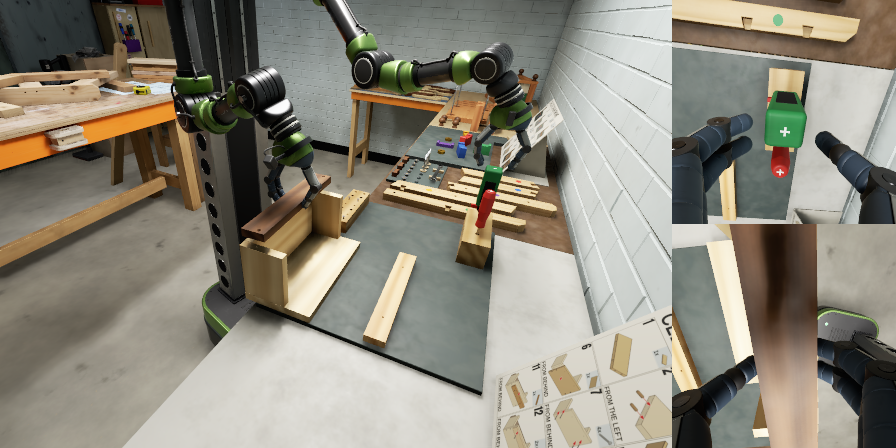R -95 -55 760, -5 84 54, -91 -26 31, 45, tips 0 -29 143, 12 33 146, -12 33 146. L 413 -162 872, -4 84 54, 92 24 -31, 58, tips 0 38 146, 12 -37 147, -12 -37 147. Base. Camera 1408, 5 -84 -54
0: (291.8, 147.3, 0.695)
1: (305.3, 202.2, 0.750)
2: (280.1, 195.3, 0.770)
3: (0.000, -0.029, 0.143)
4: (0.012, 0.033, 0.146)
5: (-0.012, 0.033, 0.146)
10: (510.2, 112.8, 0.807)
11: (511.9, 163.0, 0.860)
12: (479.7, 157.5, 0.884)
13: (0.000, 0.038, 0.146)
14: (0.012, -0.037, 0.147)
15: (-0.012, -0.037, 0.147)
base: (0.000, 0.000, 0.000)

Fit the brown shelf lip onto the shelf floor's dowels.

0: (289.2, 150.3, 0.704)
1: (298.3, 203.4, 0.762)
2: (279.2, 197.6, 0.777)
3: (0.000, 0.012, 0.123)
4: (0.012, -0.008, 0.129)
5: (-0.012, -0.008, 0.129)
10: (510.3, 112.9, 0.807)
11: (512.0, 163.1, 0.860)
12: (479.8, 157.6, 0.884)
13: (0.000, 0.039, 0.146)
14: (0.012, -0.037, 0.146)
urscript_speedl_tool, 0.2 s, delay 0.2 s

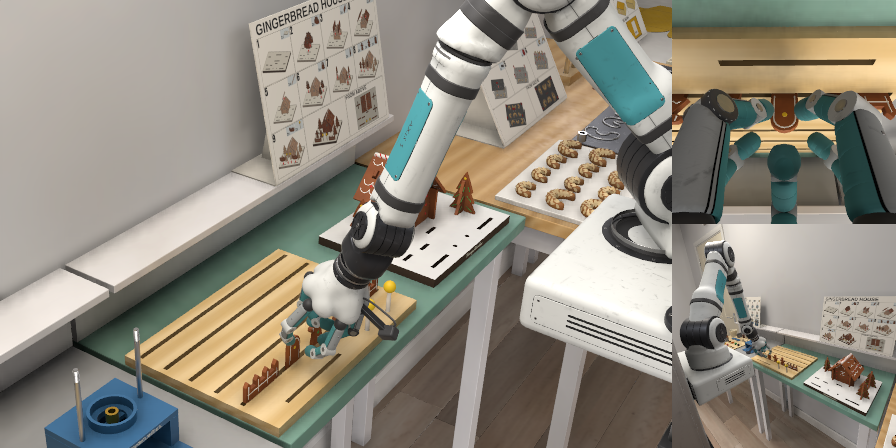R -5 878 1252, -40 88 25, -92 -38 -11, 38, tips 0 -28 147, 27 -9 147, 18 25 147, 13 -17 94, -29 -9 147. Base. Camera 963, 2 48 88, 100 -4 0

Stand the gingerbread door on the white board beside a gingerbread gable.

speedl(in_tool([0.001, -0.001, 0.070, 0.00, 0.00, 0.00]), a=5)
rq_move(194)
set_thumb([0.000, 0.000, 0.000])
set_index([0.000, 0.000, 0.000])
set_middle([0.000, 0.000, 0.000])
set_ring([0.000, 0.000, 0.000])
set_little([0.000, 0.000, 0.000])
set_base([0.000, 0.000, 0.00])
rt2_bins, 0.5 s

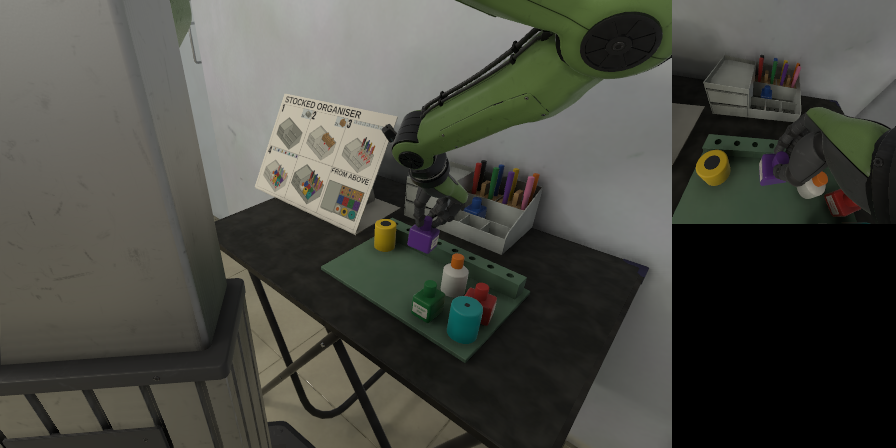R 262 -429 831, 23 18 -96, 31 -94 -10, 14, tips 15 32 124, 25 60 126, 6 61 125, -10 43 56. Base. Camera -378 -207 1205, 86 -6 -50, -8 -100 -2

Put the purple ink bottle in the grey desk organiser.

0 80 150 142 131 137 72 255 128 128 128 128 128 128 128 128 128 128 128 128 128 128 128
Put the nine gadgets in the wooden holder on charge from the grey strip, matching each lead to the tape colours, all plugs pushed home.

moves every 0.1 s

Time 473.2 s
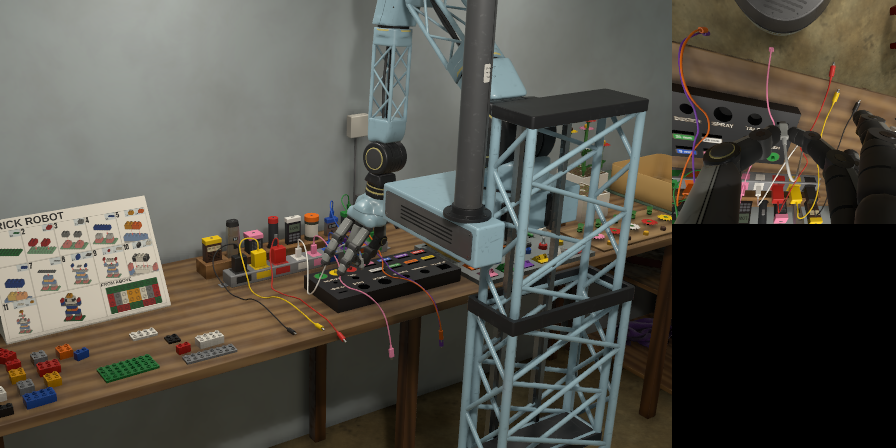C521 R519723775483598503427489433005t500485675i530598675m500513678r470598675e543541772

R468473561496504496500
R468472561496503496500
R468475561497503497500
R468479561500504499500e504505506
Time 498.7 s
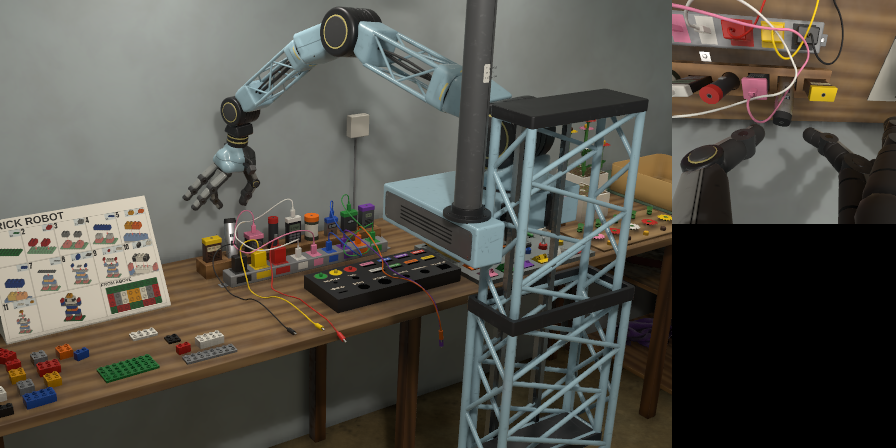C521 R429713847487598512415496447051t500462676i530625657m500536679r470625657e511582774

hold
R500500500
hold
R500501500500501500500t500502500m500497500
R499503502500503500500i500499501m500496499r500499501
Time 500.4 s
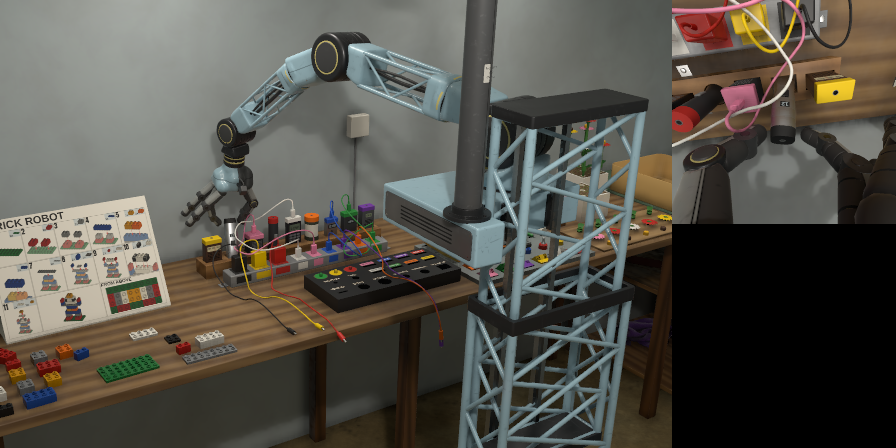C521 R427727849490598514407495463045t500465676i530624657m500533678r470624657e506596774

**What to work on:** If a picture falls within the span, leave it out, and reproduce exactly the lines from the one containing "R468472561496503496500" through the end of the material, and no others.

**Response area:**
R468472561496503496500
R468475561497503497500
R468479561500504499500e504505506
Time 498.7 s
C521 R429713847487598512415496447051t500462676i530625657m500536679r470625657e511582774

hold
R500500500
hold
R500501500500501500500t500502500m500497500
R499503502500503500500i500499501m500496499r500499501
Time 500.4 s
C521 R427727849490598514407495463045t500465676i530624657m500533678r470624657e506596774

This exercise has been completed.